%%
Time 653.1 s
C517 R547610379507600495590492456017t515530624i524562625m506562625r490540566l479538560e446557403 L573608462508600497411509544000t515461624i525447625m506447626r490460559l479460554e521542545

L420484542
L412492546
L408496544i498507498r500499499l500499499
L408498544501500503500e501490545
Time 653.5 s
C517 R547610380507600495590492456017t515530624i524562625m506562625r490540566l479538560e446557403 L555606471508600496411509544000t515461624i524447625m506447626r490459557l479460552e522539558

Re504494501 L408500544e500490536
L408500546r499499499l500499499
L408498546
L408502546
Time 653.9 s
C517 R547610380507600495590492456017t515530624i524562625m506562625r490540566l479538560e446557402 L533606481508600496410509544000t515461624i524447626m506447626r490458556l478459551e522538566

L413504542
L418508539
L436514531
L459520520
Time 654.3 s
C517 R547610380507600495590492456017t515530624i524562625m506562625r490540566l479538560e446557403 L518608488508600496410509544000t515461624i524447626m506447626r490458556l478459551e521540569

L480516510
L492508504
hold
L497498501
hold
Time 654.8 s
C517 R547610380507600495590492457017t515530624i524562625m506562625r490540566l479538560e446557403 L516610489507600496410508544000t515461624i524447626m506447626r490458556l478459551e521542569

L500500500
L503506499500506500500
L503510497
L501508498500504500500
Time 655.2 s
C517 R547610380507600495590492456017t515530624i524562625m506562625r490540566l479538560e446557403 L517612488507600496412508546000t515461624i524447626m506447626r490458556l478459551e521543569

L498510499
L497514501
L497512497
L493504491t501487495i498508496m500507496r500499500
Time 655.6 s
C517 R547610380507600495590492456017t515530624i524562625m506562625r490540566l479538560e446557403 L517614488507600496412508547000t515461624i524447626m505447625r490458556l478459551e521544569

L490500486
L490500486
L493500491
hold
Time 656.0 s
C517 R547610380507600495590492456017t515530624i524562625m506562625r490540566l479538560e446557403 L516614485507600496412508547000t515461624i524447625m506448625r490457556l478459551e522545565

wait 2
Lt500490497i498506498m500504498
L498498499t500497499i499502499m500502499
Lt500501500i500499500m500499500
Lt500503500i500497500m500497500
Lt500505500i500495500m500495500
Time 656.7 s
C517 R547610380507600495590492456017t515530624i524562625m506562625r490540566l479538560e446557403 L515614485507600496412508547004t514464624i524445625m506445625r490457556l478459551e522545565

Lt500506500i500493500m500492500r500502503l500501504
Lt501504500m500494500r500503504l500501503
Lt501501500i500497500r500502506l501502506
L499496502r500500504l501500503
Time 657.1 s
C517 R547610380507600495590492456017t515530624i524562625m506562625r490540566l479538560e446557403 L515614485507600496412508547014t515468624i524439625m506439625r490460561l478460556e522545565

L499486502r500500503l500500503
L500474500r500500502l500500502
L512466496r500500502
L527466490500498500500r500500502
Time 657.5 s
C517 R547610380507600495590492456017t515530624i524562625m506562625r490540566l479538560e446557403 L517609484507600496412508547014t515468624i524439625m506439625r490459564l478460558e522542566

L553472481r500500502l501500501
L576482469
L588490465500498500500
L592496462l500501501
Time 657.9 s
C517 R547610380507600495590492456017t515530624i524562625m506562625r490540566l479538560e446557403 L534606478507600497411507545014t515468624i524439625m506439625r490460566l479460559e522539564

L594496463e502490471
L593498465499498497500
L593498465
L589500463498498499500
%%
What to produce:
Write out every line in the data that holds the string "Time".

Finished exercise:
Time 653.1 s
Time 653.5 s
Time 653.9 s
Time 654.3 s
Time 654.8 s
Time 655.2 s
Time 655.6 s
Time 656.0 s
Time 656.7 s
Time 657.1 s
Time 657.5 s
Time 657.9 s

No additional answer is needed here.